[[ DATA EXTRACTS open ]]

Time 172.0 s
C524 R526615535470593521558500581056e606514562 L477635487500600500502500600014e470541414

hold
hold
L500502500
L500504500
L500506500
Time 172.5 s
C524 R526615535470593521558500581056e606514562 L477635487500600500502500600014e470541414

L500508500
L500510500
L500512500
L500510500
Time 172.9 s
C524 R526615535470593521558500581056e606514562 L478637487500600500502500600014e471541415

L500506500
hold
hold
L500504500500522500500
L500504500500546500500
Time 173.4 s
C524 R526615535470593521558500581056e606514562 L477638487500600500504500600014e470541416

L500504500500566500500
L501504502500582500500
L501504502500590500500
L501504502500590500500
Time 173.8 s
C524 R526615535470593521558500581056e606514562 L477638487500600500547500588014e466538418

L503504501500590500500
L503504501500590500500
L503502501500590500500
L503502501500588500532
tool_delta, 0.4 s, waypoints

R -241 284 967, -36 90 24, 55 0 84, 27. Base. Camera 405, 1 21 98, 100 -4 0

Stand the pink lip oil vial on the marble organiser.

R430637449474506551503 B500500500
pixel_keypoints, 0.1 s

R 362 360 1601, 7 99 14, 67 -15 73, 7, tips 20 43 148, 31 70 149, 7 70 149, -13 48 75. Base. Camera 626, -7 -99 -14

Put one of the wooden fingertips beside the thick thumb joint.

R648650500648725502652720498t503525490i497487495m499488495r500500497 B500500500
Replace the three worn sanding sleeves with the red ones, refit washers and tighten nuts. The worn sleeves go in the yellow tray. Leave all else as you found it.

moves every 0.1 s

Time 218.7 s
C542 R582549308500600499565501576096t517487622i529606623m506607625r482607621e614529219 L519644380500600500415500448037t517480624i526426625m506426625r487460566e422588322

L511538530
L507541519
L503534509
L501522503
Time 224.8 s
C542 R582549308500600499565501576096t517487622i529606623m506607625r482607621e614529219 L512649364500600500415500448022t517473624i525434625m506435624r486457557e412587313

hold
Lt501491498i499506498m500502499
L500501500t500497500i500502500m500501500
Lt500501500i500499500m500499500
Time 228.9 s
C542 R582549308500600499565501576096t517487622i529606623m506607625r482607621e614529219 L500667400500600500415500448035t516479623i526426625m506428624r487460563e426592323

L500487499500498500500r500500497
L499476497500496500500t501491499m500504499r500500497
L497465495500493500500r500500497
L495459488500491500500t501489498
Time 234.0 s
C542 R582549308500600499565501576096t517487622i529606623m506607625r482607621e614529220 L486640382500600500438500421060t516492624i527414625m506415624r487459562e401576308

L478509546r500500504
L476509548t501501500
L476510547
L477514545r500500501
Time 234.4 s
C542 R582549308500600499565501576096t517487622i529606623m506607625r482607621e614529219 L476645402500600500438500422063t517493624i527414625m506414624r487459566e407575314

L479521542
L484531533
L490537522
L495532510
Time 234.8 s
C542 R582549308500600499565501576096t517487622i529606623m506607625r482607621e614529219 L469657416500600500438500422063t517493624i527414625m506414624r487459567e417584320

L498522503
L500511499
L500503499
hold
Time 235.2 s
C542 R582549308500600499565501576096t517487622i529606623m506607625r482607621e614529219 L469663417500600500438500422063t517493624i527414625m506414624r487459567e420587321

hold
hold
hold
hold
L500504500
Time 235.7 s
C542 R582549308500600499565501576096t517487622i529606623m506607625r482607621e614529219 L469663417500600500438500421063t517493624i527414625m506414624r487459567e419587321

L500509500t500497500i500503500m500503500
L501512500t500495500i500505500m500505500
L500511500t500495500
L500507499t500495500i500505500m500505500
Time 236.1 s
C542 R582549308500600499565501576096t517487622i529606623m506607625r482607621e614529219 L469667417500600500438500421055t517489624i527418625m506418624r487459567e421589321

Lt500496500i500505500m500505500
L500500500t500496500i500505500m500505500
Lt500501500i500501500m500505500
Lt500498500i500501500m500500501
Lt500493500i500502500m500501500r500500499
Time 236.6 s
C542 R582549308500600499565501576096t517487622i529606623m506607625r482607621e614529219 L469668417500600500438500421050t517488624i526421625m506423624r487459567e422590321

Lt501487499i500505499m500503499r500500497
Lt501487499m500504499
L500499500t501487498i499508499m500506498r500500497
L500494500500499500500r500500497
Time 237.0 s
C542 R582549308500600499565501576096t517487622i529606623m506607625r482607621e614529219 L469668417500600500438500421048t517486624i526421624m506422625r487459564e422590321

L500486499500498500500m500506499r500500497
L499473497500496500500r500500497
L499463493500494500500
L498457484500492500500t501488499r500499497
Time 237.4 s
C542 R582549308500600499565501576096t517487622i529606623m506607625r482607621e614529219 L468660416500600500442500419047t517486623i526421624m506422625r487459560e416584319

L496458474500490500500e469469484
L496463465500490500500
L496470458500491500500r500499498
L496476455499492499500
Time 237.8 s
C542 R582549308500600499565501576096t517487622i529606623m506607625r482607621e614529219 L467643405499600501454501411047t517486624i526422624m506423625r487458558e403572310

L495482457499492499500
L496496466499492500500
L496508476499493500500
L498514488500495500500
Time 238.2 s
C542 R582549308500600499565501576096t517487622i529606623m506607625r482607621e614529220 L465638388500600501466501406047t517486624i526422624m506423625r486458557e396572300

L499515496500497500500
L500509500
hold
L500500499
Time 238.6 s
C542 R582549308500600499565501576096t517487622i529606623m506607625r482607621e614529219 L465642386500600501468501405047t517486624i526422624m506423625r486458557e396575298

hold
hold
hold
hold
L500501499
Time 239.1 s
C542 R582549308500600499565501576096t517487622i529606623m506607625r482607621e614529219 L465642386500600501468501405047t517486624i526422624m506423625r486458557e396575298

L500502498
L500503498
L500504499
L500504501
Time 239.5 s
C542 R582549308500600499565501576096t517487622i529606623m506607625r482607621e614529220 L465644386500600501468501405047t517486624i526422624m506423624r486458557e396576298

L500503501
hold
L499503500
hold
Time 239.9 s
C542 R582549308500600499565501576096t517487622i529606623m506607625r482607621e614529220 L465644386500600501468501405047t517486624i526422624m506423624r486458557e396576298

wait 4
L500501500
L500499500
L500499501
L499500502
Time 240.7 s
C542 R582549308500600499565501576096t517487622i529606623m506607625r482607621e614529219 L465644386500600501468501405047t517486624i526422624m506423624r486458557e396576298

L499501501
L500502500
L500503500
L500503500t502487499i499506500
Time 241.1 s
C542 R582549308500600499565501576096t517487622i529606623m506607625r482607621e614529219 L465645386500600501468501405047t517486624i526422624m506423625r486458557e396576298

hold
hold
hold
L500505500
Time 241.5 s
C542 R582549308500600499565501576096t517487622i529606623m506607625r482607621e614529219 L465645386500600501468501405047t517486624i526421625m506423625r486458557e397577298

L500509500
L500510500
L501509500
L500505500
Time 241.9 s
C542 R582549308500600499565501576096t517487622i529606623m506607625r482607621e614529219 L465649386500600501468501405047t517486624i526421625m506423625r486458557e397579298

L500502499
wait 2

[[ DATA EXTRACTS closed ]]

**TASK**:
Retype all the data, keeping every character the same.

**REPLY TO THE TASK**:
Time 172.0 s
C524 R526615535470593521558500581056e606514562 L477635487500600500502500600014e470541414

hold
hold
L500502500
L500504500
L500506500
Time 172.5 s
C524 R526615535470593521558500581056e606514562 L477635487500600500502500600014e470541414

L500508500
L500510500
L500512500
L500510500
Time 172.9 s
C524 R526615535470593521558500581056e606514562 L478637487500600500502500600014e471541415

L500506500
hold
hold
L500504500500522500500
L500504500500546500500
Time 173.4 s
C524 R526615535470593521558500581056e606514562 L477638487500600500504500600014e470541416

L500504500500566500500
L501504502500582500500
L501504502500590500500
L501504502500590500500
Time 173.8 s
C524 R526615535470593521558500581056e606514562 L477638487500600500547500588014e466538418

L503504501500590500500
L503504501500590500500
L503502501500590500500
L503502501500588500532
tool_delta, 0.4 s, waypoints

R -241 284 967, -36 90 24, 55 0 84, 27. Base. Camera 405, 1 21 98, 100 -4 0

Stand the pink lip oil vial on the marble organiser.

R430637449474506551503 B500500500
pixel_keypoints, 0.1 s

R 362 360 1601, 7 99 14, 67 -15 73, 7, tips 20 43 148, 31 70 149, 7 70 149, -13 48 75. Base. Camera 626, -7 -99 -14

Put one of the wooden fingertips beside the thick thumb joint.

R648650500648725502652720498t503525490i497487495m499488495r500500497 B500500500
Replace the three worn sanding sleeves with the red ones, refit washers and tighten nuts. The worn sleeves go in the yellow tray. Leave all else as you found it.

moves every 0.1 s

Time 218.7 s
C542 R582549308500600499565501576096t517487622i529606623m506607625r482607621e614529219 L519644380500600500415500448037t517480624i526426625m506426625r487460566e422588322

L511538530
L507541519
L503534509
L501522503
Time 224.8 s
C542 R582549308500600499565501576096t517487622i529606623m506607625r482607621e614529219 L512649364500600500415500448022t517473624i525434625m506435624r486457557e412587313

hold
Lt501491498i499506498m500502499
L500501500t500497500i500502500m500501500
Lt500501500i500499500m500499500
Time 228.9 s
C542 R582549308500600499565501576096t517487622i529606623m506607625r482607621e614529219 L500667400500600500415500448035t516479623i526426625m506428624r487460563e426592323

L500487499500498500500r500500497
L499476497500496500500t501491499m500504499r500500497
L497465495500493500500r500500497
L495459488500491500500t501489498
Time 234.0 s
C542 R582549308500600499565501576096t517487622i529606623m506607625r482607621e614529220 L486640382500600500438500421060t516492624i527414625m506415624r487459562e401576308

L478509546r500500504
L476509548t501501500
L476510547
L477514545r500500501
Time 234.4 s
C542 R582549308500600499565501576096t517487622i529606623m506607625r482607621e614529219 L476645402500600500438500422063t517493624i527414625m506414624r487459566e407575314

L479521542
L484531533
L490537522
L495532510
Time 234.8 s
C542 R582549308500600499565501576096t517487622i529606623m506607625r482607621e614529219 L469657416500600500438500422063t517493624i527414625m506414624r487459567e417584320

L498522503
L500511499
L500503499
hold
Time 235.2 s
C542 R582549308500600499565501576096t517487622i529606623m506607625r482607621e614529219 L469663417500600500438500422063t517493624i527414625m506414624r487459567e420587321

hold
hold
hold
hold
L500504500
Time 235.7 s
C542 R582549308500600499565501576096t517487622i529606623m506607625r482607621e614529219 L469663417500600500438500421063t517493624i527414625m506414624r487459567e419587321

L500509500t500497500i500503500m500503500
L501512500t500495500i500505500m500505500
L500511500t500495500
L500507499t500495500i500505500m500505500
Time 236.1 s
C542 R582549308500600499565501576096t517487622i529606623m506607625r482607621e614529219 L469667417500600500438500421055t517489624i527418625m506418624r487459567e421589321

Lt500496500i500505500m500505500
L500500500t500496500i500505500m500505500
Lt500501500i500501500m500505500
Lt500498500i500501500m500500501
Lt500493500i500502500m500501500r500500499
Time 236.6 s
C542 R582549308500600499565501576096t517487622i529606623m506607625r482607621e614529219 L469668417500600500438500421050t517488624i526421625m506423624r487459567e422590321

Lt501487499i500505499m500503499r500500497
Lt501487499m500504499
L500499500t501487498i499508499m500506498r500500497
L500494500500499500500r500500497
Time 237.0 s
C542 R582549308500600499565501576096t517487622i529606623m506607625r482607621e614529219 L469668417500600500438500421048t517486624i526421624m506422625r487459564e422590321

L500486499500498500500m500506499r500500497
L499473497500496500500r500500497
L499463493500494500500
L498457484500492500500t501488499r500499497
Time 237.4 s
C542 R582549308500600499565501576096t517487622i529606623m506607625r482607621e614529219 L468660416500600500442500419047t517486623i526421624m506422625r487459560e416584319

L496458474500490500500e469469484
L496463465500490500500
L496470458500491500500r500499498
L496476455499492499500
Time 237.8 s
C542 R582549308500600499565501576096t517487622i529606623m506607625r482607621e614529219 L467643405499600501454501411047t517486624i526422624m506423625r487458558e403572310

L495482457499492499500
L496496466499492500500
L496508476499493500500
L498514488500495500500
Time 238.2 s
C542 R582549308500600499565501576096t517487622i529606623m506607625r482607621e614529220 L465638388500600501466501406047t517486624i526422624m506423625r486458557e396572300

L499515496500497500500
L500509500
hold
L500500499
Time 238.6 s
C542 R582549308500600499565501576096t517487622i529606623m506607625r482607621e614529219 L465642386500600501468501405047t517486624i526422624m506423625r486458557e396575298

hold
hold
hold
hold
L500501499
Time 239.1 s
C542 R582549308500600499565501576096t517487622i529606623m506607625r482607621e614529219 L465642386500600501468501405047t517486624i526422624m506423625r486458557e396575298

L500502498
L500503498
L500504499
L500504501
Time 239.5 s
C542 R582549308500600499565501576096t517487622i529606623m506607625r482607621e614529220 L465644386500600501468501405047t517486624i526422624m506423624r486458557e396576298

L500503501
hold
L499503500
hold
Time 239.9 s
C542 R582549308500600499565501576096t517487622i529606623m506607625r482607621e614529220 L465644386500600501468501405047t517486624i526422624m506423624r486458557e396576298

wait 4
L500501500
L500499500
L500499501
L499500502
Time 240.7 s
C542 R582549308500600499565501576096t517487622i529606623m506607625r482607621e614529219 L465644386500600501468501405047t517486624i526422624m506423624r486458557e396576298

L499501501
L500502500
L500503500
L500503500t502487499i499506500
Time 241.1 s
C542 R582549308500600499565501576096t517487622i529606623m506607625r482607621e614529219 L465645386500600501468501405047t517486624i526422624m506423625r486458557e396576298

hold
hold
hold
L500505500
Time 241.5 s
C542 R582549308500600499565501576096t517487622i529606623m506607625r482607621e614529219 L465645386500600501468501405047t517486624i526421625m506423625r486458557e397577298

L500509500
L500510500
L501509500
L500505500
Time 241.9 s
C542 R582549308500600499565501576096t517487622i529606623m506607625r482607621e614529219 L465649386500600501468501405047t517486624i526421625m506423625r486458557e397579298

L500502499
wait 2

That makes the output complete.